U.S. aid workers pass through metal bars, rolls of toilet paper, bags of clementine oranges, water bottles, packages of toothbrushes, and more.

“Can you get a leader from Jamaica!” camp aid worker Flower Alvarez Lopez called on Friday.

A woman in a sun hat and pink tie-dyed shirt puts her hand into the wall. Another woman in her beanie pushed her cheek over her beam. “Can you bring a leader from Afghanistan!” Russia! “

As thousands of migrants arrived at the border this week ahead of the expiration of the immigration ban known as Title 42, feelings of frustration, despair and resilience unfolded on the ground. And on Friday, just hours after the restrictions ended, the wait and uncertainty continued, even as the creativity one after another.

Thousands of migrants who crossed the Rio Grande in recent days debate what to do next, while thousands of others wait in northern Mexico to decipher when and how they can cross too. I was striving.

Officials in border cities also faced uncertainty as they tried to predict how policy changes would play out.

El Paso Mayor Oscar Lieser told reporters on Friday that about 1,800 migrants entered the border city on Thursday. “We saw a lot of people coming to our area last week,” he said.
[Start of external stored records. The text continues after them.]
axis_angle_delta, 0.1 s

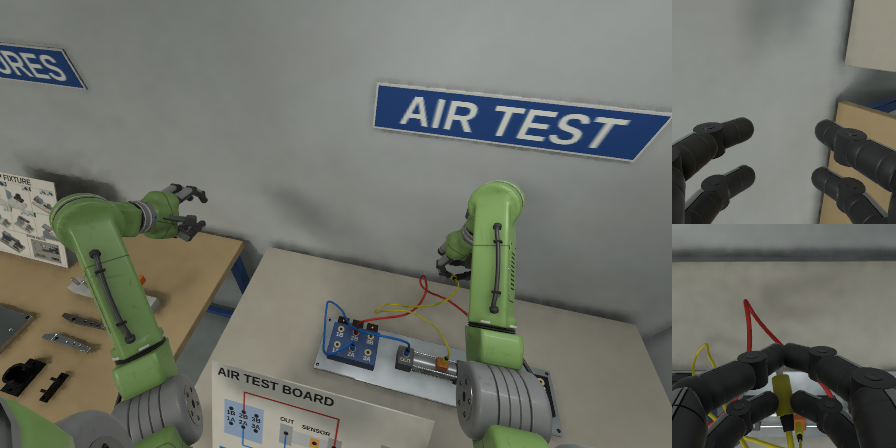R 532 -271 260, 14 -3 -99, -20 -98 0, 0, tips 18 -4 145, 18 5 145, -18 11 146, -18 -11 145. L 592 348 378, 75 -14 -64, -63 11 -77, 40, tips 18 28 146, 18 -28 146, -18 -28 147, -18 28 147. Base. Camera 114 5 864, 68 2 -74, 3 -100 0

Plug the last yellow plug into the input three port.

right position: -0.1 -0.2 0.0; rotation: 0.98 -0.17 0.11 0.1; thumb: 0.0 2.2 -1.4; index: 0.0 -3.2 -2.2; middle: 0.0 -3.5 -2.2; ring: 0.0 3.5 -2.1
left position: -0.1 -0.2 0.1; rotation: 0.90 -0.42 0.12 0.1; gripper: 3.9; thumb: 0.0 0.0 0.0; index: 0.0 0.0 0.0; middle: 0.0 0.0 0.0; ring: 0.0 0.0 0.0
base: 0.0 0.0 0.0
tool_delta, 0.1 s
But since Title 42 was lifted overnight, “we haven’t had big numbers,” he said.

Shelter operators reported that it was too early to tell what would happen in the next few days as most of those who crossed were still being processed by the US government. But they, too, predicted that the largest surge in railroad crossings may have passed.
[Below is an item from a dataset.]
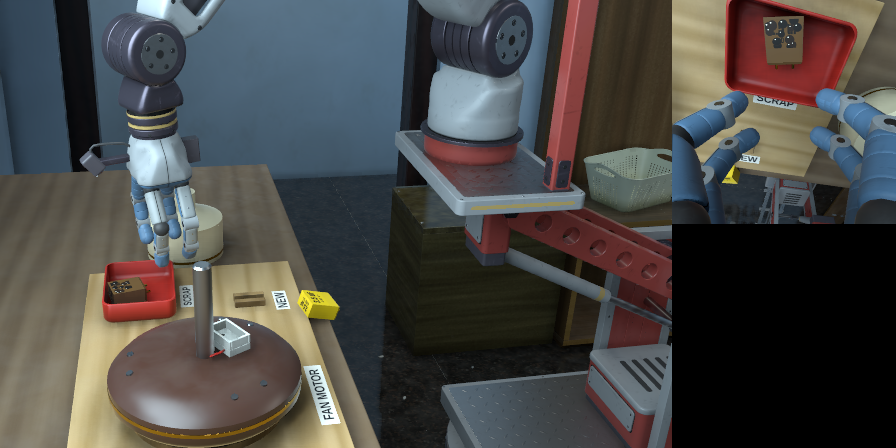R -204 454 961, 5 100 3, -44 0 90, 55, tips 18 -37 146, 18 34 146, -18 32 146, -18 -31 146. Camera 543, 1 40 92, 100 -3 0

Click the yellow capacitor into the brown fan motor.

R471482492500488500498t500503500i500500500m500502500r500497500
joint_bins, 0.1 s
“The number of people pulled from the banks of the river across the wall yesterday was significant, but not as many as anyone expected,” said the director of the Annunciation House, which helps migrants. said Ruben Garcia of El Paso area. “We’ll have to see what happens in the next few days. There are many variables,” he said.

But while that number didn’t soar on Friday, officials said the number of crosses hit a historic high in the days leading up to Title 42’s end. More than 11,000 people crossed the southern border illegally on one day last week, pushing border patrol-run detention centers to capacity, according to internal agency data obtained by The New York Times. About 7,000 people have crossed it on a typical day for the past two years. Officials believe the figure of more than 8,000 is a sharp increase.

A person familiar with the situation said fewer than 10,000 people were detained while crossing the border on Thursday, suggesting the biggest increase may have occurred before Title 42 was lifted. I have, but I don’t know yet. The Biden administration has said it expects up to 14,000 border crossers per day soon after the executive order expires.

Outside a shelter in McAllen, Texas, Ligia Garcia ponders her family’s next steps. Although she was overjoyed to finally cross the Rio Grande, she found herself in the same situation as thousands of other immigrants living along the Mexican border, without her family or money in the United States. The kindness of strangers.

“Right now I’m going to ask for help. I have no money, no options,” said Garcia, 31, a Venezuelan immigrant with her six-month-old son Loim, near a bulging shelter run by a Catholic charity. It’s the body,” he said. “She sacrificed a lot to get here,” she said, taking her husband and her two children through the jungles of Central America and then Mexico to Texas. She told me how she was. “But it was worth it. We are in America.”

Eileen Sullivan Contributed to the report.